[0001] This invention relates to rail pads. Such pads are interposed between the lower surface
of a railway rail and a foundation member on which the rail stands and to which it
is usually secured-The rail foundation member may be a concrete sleeper extending
across the railway track, or a slab or plate, for example, running along the length
of the rail.
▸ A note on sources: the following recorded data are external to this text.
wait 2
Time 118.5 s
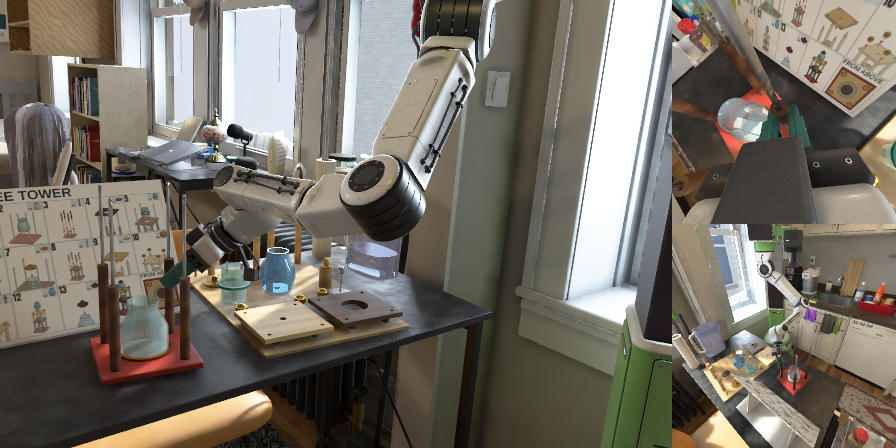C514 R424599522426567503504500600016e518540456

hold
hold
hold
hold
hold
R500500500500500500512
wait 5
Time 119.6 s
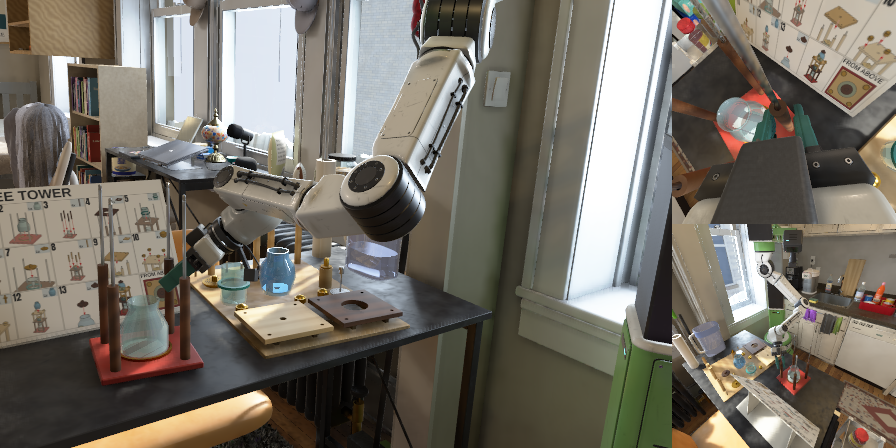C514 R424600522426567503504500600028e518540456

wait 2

The purpose of the rail pad is to protect the foundation member from
impulsive and other loads from passing rail traffic, to compensate for any unevenness
in the foundation member and, where the rail is electrical, to provide some electrical
insulation between the rail and the foundation member.
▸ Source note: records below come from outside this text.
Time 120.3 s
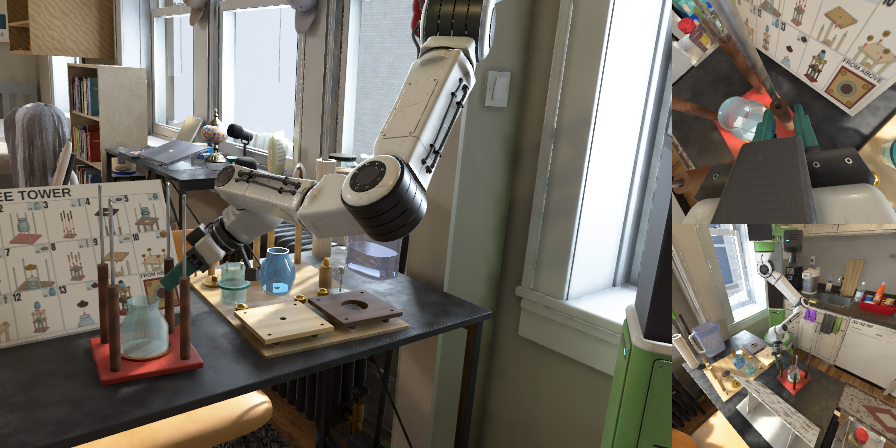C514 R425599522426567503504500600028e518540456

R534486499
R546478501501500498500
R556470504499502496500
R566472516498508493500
[0002] French patent specification FR-A-1,211,567 and D-C-865147 both disclose elastomeric
rail pads of generally rectangular plan configuration, which pads have an upper face
adapted to underlie the lower face of a rail, and a lower face adapted to overlie
a rail foundation member, the upper and lower faces of the pads being provided with
a multiplicity of opposing and distinct separate stud-like projections raised above
the base level of the respective faces and adapted to engage the rail or the foundation
member respectively.
[0003] It is an object of the present invention to provide a rail pad having good impact
protective characteristics with respect to the foundation member.
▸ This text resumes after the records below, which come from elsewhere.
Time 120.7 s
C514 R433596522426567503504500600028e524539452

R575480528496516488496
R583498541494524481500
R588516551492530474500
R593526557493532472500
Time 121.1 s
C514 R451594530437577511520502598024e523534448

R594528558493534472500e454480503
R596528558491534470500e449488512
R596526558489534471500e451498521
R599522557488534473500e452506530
[0004] According to the invention there is provided an elastomeric rail pad of generally
rectangular plan configuration, the pad having an upper face adapted to underlie the
lower face of a rail, and a lower face adapted to overlie a concrete rail foundation
member, wherein each of the upper and lower faces of the pad is provided with a multiplicity
of distinct and separate stud-like projections, when viewed from adjacent side edges
of the rectangular pad, raised above the base level of the respective face and adapted
to engage the rail of the foundation member respectively, the stud-like projections
opposing each other on opposite faces of the pad, characterised in that. between 40%
and 60% of that part of each face which is arranged in use to lie directly between
the rail and the foundation member is constituted by the stud-like projections; the
pad being at least 6 mm overall thickness, and the stud-like projections being raised
above the base level of the faces of the pad by at least 2.00 mm; and the pad being
formed of a material having high resilience of between 30 and 90% rebound value, high
abrasion resistance and a hardness of a value between 45 and 95 shore A hardness.
[0005] We have found that a pad according to the invention improves the attenuation (or
isolation) of the foundation member from forces exerted by the rail due to traffic
passing thereacross, this being particularly true with respect to high frequency bending
strain in the foundation member, which is of considerable practical importance.
[0006] We believe that the specified range of proportion of stud-like projections of each
face is of importance. Below the specified range, heavier-loading on the raised surface
portions can cause pad wear problems, whilst above the specified range the dynamic
attenuation characteristics of the pad are adversely affected.
[0007] The number and disposition of the stud-like projections can vary within the scope
of the invention, but in one preferred embodiment at least 20 stud-like projections
are provided per 100cm
2 of pad face, such projections being preferably of generally the same size, generally
the same configuration, and generally evenly spaced across the face. Thus, in a typical
pad having an area directly between the rail and the foundation member of approximately
190 mm by 140 mm, a minimum of approximately 50 stud-like projections will preferably
be provided on each face of generally the same size and configuration, and generally
evenly spaced across the face.
[0008] The pad may have an overall thickness preferably between 6.5 and 12 mm.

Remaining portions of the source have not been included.